Aydın Serdar, Ateş Seda, Gökmen Karasu Ayşe Filiz, Arıoğlu Çağrı
Department of Obstetric and Gynecology İstanbul, Koc University School of Medicine, Istanbul, Turkey.
Department of Obstetric and Gynecology İstanbul, Bezmialem Vakif University, Istanbul, Turkey.
Low Urin Tract Symptoms. 2021 Apr;13(2):291-298. doi: 10.1111/luts.12369. Epub 2020 Dec 7.
Vaginally assisted laparoscopic sacrocolpopexy (VALS), which is a combined surgical approach where a vaginal hysterectomy is initially performed, followed by transvaginal placement of synthetic mesh and laparoscopic suspension, can be an alternative to overcome the dissection, suturing limitations of laparoscopic sacrocolpopexy. The aim of this study was to compare the operative times and middle-term anatomic outcomes of women with uterovaginal prolapse undergoing VALS with those of women undergoing abdominal sacrocolpopexy.
This is a prospective cohort study that evaluates operation times, anesthesia times, estimated blood loss, middle-term outcomes, perioperative and postoperative complications. We compared the results of 47 women who had the VALS to that of 32 abdominal sacrocolpopexy (AS).
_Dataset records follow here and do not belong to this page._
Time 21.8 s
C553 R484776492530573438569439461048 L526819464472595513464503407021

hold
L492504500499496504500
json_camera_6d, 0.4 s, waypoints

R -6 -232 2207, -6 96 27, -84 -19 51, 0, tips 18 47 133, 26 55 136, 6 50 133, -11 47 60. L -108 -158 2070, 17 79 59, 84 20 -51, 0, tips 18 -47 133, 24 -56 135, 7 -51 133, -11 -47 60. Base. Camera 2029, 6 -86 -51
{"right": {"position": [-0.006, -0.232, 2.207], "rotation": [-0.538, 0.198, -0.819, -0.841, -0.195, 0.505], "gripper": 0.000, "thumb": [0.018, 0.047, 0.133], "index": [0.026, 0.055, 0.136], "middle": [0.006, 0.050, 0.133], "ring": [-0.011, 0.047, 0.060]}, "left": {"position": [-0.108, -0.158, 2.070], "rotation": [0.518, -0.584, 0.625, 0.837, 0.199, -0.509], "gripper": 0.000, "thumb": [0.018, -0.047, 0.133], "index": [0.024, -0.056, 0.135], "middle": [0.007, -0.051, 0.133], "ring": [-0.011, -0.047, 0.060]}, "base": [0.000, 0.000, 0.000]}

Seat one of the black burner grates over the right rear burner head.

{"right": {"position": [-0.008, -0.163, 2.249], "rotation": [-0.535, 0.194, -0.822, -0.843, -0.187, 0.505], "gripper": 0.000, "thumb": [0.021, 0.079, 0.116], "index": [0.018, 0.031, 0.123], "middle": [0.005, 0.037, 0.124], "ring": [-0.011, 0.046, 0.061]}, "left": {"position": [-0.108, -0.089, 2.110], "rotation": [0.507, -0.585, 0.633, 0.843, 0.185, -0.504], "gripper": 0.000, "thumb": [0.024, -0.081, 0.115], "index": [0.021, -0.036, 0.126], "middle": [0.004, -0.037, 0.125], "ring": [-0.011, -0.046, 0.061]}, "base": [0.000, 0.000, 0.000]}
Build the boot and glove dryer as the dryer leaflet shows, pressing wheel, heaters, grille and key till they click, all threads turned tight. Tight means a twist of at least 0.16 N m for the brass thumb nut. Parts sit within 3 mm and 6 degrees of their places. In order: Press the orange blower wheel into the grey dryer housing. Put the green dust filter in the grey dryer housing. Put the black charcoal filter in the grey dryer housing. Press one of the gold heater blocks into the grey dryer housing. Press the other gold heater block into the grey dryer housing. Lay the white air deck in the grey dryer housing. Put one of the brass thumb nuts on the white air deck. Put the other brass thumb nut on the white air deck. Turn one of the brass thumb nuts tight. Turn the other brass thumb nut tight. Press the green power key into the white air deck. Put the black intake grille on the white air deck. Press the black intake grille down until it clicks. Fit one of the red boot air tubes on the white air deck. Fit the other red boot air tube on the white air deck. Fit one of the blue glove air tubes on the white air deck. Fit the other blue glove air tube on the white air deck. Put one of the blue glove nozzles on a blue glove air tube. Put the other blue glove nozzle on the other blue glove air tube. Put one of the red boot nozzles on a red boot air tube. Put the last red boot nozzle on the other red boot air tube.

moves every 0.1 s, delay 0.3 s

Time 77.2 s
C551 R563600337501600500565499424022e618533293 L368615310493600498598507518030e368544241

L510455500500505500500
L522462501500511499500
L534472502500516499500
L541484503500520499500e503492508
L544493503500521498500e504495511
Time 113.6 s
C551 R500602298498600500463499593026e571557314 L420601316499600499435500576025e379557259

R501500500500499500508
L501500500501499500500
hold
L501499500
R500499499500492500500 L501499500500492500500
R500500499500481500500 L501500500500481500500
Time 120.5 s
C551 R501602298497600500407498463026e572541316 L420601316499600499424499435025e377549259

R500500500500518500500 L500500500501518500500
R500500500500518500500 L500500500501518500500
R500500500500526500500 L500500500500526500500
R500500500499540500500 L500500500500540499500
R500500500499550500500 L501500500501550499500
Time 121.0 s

The mean follow up was 22.4 months for AS group and 20.5 months for VALS group. The VALS group (median 1 day) had shorter hospitalization duration than the AS group (median 3 days). The mean operation time was significantly shorter in the VALS group (125.9 minutes) than the AS group (151.9 minutes) (P = .03). There was no significant difference in perioperative and postoperative complication rates. Objective failure rate (8.5% in VALS, 15.6% in AS), subjective failure rates (6.4% in VALS, 9.4% in AS), recurrence (2.1% in VALS, 9.4% in AS) and mesh exposition rates (2.1% in VALS, 9.4% in AS) were similar in both procedures.
VALS with shorter operative time and hospitalization than conventional AS is a promising modification minimally invasive technique for sacrocolpopexy especially for those inexperienced in laparoscopic sacrocolpopexy.
经阴道辅助腹腔镜骶骨阴道固定术(VALS)是一种联合手术方法,先进行经阴道子宫切除术,随后经阴道放置合成网片并进行腹腔镜悬吊,它可作为一种替代方法,以克服腹腔镜骶骨阴道固定术在解剖、缝合方面的局限性。本研究的目的是比较接受VALS的子宫阴道脱垂女性与接受腹式骶骨阴道固定术的女性的手术时间和中期解剖学结果。
这是一项前瞻性队列研究,评估手术时间、麻醉时间、估计失血量、中期结果、围手术期和术后并发症。我们将47例接受VALS的女性结果与32例腹式骶骨阴道固定术(AS)女性的结果进行了比较。
AS组的平均随访时间为22.4个月,VALS组为20.5个月。VALS组(中位数1天)的住院时间比AS组(中位数3天)短。VALS组的平均手术时间(125.9分钟)明显短于AS组(151.9分钟)(P = .03)。围手术期和术后并发症发生率无显著差异。两种手术的客观失败率(VALS组为8.5%,AS组为15.6%)、主观失败率(VALS组为6.4%,AS组为9.4%)、复发率(VALS组为2.1%,AS组为9.4%)和网片暴露率(VALS组为2.1%,AS组为9.4%)相似。
与传统AS相比,VALS手术时间和住院时间更短。对于骶骨阴道固定术而言,它是一种有前景的改良微创技术,尤其适用于那些腹腔镜骶骨阴道固定术经验不足的医生。